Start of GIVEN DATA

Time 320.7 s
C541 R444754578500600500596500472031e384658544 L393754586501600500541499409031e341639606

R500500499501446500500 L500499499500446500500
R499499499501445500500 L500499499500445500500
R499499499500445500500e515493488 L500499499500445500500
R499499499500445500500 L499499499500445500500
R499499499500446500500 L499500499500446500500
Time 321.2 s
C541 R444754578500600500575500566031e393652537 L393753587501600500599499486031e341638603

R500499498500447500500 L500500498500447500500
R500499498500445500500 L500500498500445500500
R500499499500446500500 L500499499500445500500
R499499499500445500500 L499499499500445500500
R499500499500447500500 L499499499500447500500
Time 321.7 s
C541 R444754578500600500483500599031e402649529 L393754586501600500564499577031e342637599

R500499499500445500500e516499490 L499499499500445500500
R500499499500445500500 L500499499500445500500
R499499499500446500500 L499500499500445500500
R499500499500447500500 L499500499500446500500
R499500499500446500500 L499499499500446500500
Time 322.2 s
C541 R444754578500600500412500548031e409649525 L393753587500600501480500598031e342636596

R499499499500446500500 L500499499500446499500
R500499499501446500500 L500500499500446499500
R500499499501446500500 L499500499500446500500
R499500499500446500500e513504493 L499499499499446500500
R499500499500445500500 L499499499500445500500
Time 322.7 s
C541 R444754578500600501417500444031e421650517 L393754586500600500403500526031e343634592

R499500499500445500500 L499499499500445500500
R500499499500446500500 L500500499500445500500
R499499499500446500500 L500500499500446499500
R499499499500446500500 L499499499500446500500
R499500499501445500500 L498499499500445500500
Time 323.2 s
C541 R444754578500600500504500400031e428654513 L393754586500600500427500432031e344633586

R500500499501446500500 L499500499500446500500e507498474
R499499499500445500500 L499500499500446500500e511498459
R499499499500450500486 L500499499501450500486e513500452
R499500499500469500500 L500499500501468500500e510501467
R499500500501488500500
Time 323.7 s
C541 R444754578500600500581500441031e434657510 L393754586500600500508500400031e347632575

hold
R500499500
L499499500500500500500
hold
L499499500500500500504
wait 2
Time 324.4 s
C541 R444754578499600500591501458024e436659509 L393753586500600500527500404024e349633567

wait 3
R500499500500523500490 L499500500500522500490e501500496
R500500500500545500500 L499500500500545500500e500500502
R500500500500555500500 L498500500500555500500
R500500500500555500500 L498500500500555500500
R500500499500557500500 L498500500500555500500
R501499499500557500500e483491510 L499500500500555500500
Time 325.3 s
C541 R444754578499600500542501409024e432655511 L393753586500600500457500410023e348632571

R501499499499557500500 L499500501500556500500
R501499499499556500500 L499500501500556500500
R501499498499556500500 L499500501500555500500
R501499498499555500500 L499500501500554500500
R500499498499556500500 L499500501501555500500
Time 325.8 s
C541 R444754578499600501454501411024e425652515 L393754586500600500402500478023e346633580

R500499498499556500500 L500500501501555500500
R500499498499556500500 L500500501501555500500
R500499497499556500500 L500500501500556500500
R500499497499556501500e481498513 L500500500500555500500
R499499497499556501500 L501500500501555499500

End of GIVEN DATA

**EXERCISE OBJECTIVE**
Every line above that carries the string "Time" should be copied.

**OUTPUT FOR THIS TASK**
Time 320.7 s
Time 321.2 s
Time 321.7 s
Time 322.2 s
Time 322.7 s
Time 323.2 s
Time 323.7 s
Time 324.4 s
Time 325.3 s
Time 325.8 s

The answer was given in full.